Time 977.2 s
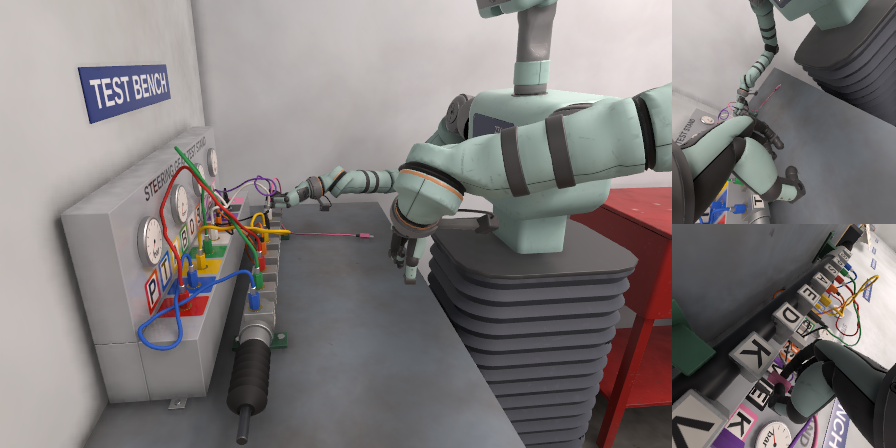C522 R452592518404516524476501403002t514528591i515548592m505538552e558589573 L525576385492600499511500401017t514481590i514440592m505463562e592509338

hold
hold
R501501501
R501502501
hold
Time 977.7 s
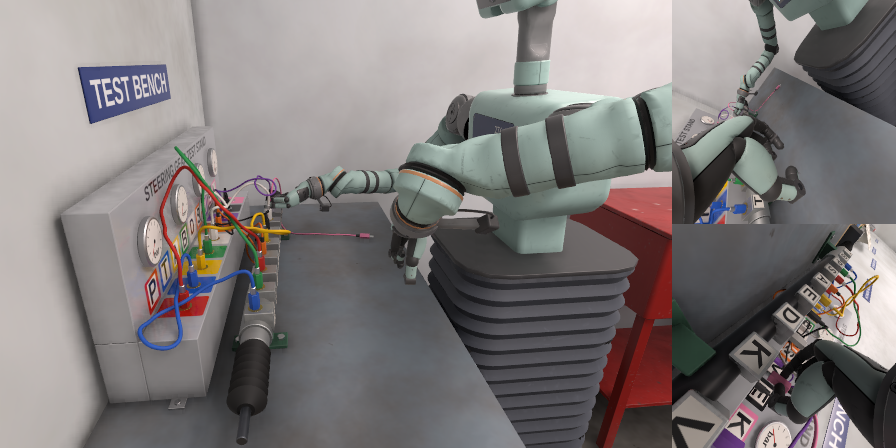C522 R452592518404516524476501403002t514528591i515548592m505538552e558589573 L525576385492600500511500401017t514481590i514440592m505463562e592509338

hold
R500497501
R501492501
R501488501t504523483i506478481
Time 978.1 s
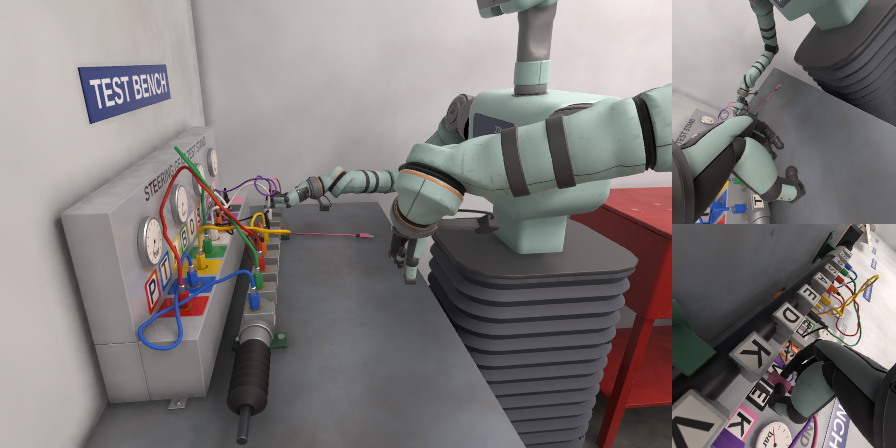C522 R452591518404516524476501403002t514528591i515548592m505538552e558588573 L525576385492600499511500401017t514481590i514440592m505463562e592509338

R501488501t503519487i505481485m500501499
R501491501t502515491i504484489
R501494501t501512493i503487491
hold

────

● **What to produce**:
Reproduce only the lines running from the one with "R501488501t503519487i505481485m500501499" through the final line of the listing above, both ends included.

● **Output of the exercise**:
R501488501t503519487i505481485m500501499
R501491501t502515491i504484489
R501494501t501512493i503487491
hold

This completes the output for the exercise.